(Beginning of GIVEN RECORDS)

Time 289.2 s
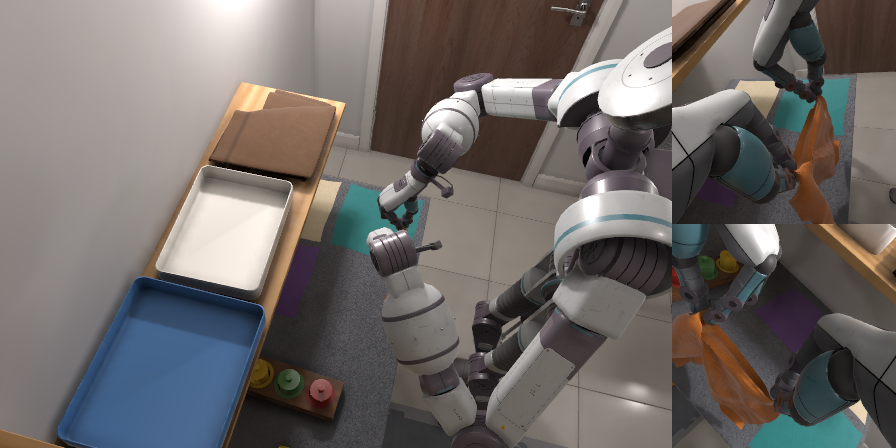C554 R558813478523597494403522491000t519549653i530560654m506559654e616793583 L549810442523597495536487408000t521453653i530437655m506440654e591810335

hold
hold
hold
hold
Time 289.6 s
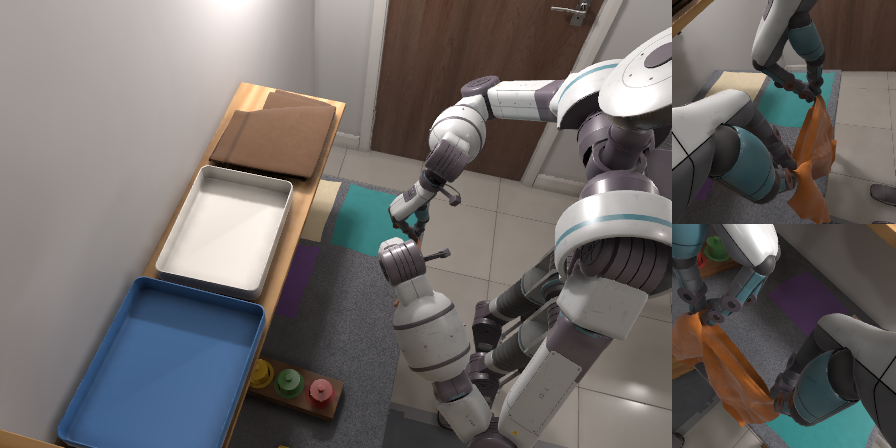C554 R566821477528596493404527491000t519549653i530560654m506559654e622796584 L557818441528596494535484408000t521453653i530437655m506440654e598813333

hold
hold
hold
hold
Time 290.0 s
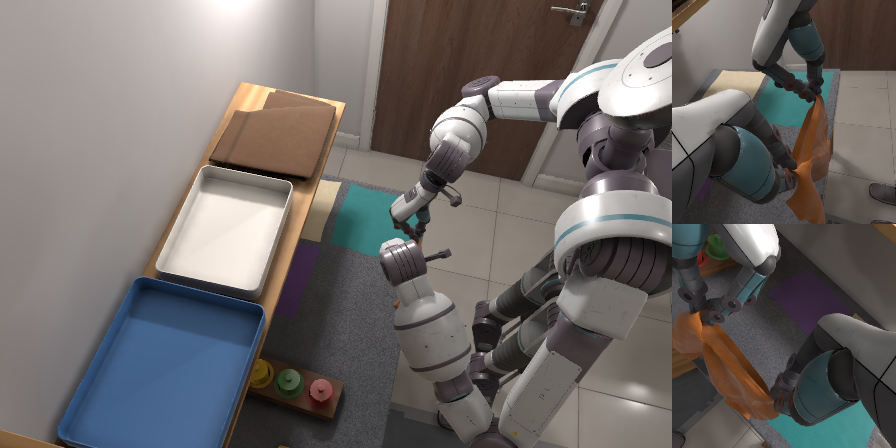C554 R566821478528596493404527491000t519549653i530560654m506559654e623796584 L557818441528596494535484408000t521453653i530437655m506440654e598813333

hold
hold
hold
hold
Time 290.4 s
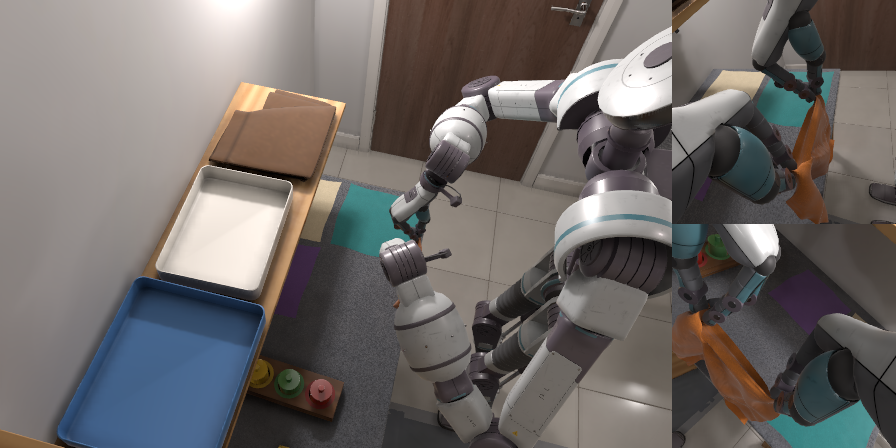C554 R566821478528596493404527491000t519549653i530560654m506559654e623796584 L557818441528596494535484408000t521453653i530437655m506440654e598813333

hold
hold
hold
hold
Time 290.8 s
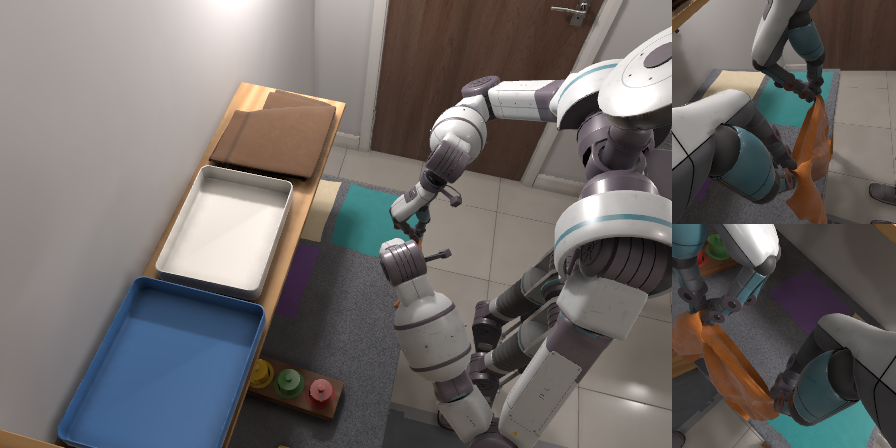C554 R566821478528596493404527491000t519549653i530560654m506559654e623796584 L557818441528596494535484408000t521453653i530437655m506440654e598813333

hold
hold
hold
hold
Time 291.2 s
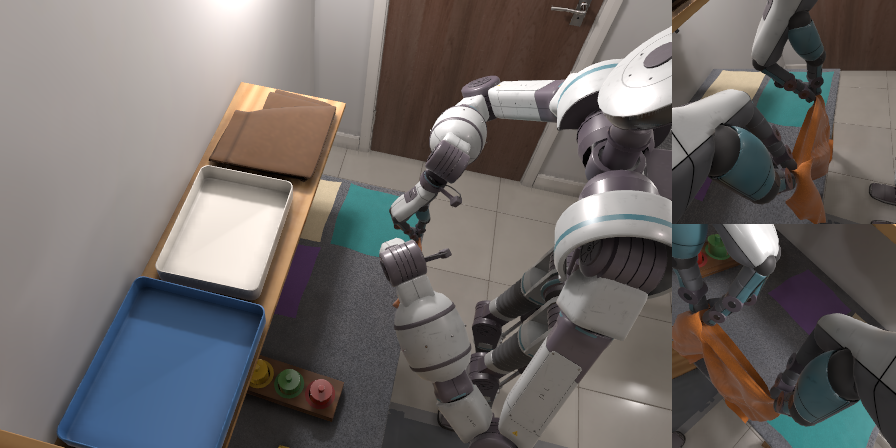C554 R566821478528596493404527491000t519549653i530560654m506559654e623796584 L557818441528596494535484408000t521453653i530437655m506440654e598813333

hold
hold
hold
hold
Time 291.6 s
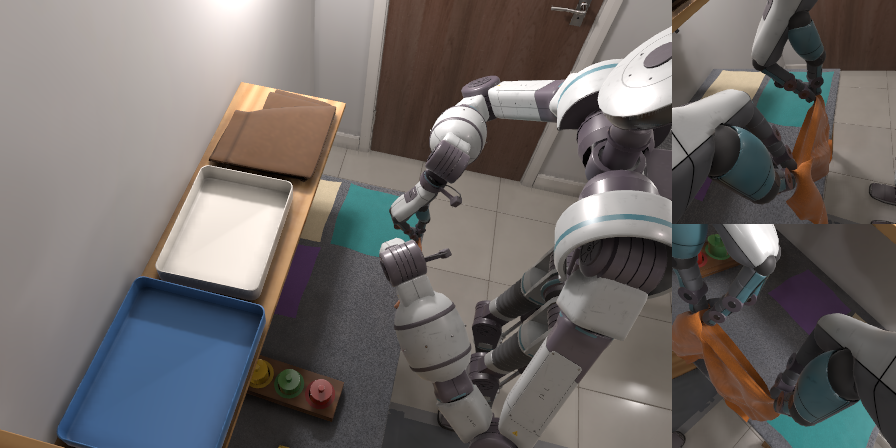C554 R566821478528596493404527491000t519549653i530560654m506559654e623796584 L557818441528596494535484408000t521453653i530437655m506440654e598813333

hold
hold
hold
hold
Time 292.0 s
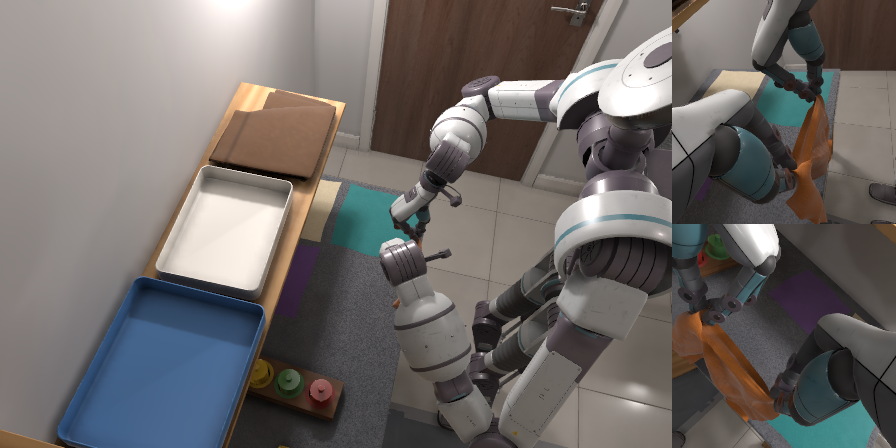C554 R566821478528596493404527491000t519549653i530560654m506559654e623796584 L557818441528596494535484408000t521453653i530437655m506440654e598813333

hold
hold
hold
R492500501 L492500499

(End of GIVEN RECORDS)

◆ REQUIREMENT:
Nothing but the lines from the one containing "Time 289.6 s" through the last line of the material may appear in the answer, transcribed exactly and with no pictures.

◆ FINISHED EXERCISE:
Time 289.6 s
C554 R566821477528596493404527491000t519549653i530560654m506559654e622796584 L557818441528596494535484408000t521453653i530437655m506440654e598813333

hold
hold
hold
hold
Time 290.0 s
C554 R566821478528596493404527491000t519549653i530560654m506559654e623796584 L557818441528596494535484408000t521453653i530437655m506440654e598813333

hold
hold
hold
hold
Time 290.4 s
C554 R566821478528596493404527491000t519549653i530560654m506559654e623796584 L557818441528596494535484408000t521453653i530437655m506440654e598813333

hold
hold
hold
hold
Time 290.8 s
C554 R566821478528596493404527491000t519549653i530560654m506559654e623796584 L557818441528596494535484408000t521453653i530437655m506440654e598813333

hold
hold
hold
hold
Time 291.2 s
C554 R566821478528596493404527491000t519549653i530560654m506559654e623796584 L557818441528596494535484408000t521453653i530437655m506440654e598813333

hold
hold
hold
hold
Time 291.6 s
C554 R566821478528596493404527491000t519549653i530560654m506559654e623796584 L557818441528596494535484408000t521453653i530437655m506440654e598813333

hold
hold
hold
hold
Time 292.0 s
C554 R566821478528596493404527491000t519549653i530560654m506559654e623796584 L557818441528596494535484408000t521453653i530437655m506440654e598813333

hold
hold
hold
R492500501 L492500499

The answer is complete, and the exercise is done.